I first heard Richard's band Television when I was 15 and living in my parents' basement in the small town of Barrington, Illinois. I'd just joined one of those record clubs, the kind where you send in a penny and they send you 11 albums on the condition that you then receive on album of their choosing every month, which you then either pay for and keep or return. Well, that whole system got a little too advanced for me, and I started getting albums by Bulldog and the Capital City Rockers that I wasn't crazy about, but I wasn't paying for them or returning them either. I think my dad eventually bailed me out of the whole mess, but not before I received an album called Marquee Moon by Television.

To be honest, through a few strokes of good fortune I happened to clue into the whole punk/new wave/power pop thing pretty early on. My first window into that world come via a magazine called Rock Scene, published by Richard and Lisa Robinson, that featured mostly pictures of the goings on in and around the New York club and concert scene throughout the seventies and on into the eighties. As far as I know, Rock Scene was one of the first magazines to regularly feature photos of the bands playing at a seedy little dive in the Bowery called CBGB's, and in one particular issue they ran a two-page spread on a band called Television that caught my attention.

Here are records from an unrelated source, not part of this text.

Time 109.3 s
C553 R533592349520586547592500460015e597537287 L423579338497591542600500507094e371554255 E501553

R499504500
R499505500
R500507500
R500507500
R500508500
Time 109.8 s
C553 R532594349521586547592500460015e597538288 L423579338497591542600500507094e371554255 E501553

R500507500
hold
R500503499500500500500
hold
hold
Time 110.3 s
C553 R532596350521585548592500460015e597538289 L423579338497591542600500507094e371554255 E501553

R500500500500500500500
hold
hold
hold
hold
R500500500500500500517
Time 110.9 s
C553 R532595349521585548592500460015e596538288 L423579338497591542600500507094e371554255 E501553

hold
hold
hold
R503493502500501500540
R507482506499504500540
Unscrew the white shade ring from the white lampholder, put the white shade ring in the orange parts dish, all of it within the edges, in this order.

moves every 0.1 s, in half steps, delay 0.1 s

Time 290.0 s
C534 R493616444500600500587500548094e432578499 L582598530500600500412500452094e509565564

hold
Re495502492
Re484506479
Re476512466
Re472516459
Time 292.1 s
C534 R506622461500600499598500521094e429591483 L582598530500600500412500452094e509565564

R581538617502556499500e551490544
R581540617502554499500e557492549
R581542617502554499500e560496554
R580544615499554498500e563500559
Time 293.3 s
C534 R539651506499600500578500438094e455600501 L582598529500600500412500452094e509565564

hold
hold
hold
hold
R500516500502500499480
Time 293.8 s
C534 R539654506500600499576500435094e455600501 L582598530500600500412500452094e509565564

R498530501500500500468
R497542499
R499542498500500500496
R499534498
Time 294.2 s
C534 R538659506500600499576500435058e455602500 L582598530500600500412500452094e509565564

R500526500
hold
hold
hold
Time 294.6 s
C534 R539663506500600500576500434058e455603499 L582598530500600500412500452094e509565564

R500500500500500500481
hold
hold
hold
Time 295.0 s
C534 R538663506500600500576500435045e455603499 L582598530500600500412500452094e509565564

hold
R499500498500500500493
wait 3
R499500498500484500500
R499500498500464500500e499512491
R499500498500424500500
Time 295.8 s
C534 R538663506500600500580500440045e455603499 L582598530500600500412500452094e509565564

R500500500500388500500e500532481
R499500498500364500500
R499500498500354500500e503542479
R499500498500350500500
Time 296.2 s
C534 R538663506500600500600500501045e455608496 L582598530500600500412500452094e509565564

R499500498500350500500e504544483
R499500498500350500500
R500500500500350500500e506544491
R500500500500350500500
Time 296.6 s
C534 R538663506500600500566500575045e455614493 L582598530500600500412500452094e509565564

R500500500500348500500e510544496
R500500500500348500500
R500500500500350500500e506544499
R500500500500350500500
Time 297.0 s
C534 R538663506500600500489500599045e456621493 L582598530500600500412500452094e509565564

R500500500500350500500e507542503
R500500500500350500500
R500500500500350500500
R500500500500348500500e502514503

Back then my conception of a kick ass rock band would have been Led Zeppelin, with their long, flowing locks blowing freely in the breeze created by the very mega-watt amplifiers they stood in front of. Today they call it "Classic Rock". Then it seemed mystical and showy. Opening the pages of Rock Scene to this Television photo spread was really quite shocking. Here's four guys sitting on a few dilapidated folding chairs in this non-descript white walled room, with only a few small Fender amps and a set of drums to provide any real aesthetic value. The singer is as skinny as a rail, has a neck like a crane, and greasy hair parted down the middle. He looks vaguely like a cross between Jackson Browne and something altogether more sinister. The bass player doesn't look all that dissimilar. Both are wearing those cheap black slip-on loafers, the kind the old men at my Grandmother's retirement facility wore. Except for a rather unkempt afro hairstyle, the drummer looks fairly normal, and only the guitarist, the really young looking one, resembles what I recognize as a genuine rock'n'roller. There's a look in his eye, a look suggesting that the innocence of his youth has been lost, to music, a woman, drugs, or all those things. He is instantly my favorite.

In the late seventies rock music was not on TV very often, and there were only a few magazines available on the drug store newsstand that wrote specifically about rock and roll. You could not go on line and download a song instantly, or find out obscure information about a band via the internet. An occasional article or photo was all you had, and, of course, there was the music. Back then the music was still the most important thing. Unfortunately, when I first saw the photos of Television I don't think they'd even signed a record deal yet, so all I had were the photos, and I kept coming back to them like a moth to a flame. There was something so stark about the imagery, something so simple, so uncluttered. The more I stared the more beautiful the pictures became. I tried hard to intuit what they might sound like, but everything I felt for the band was based on those photos.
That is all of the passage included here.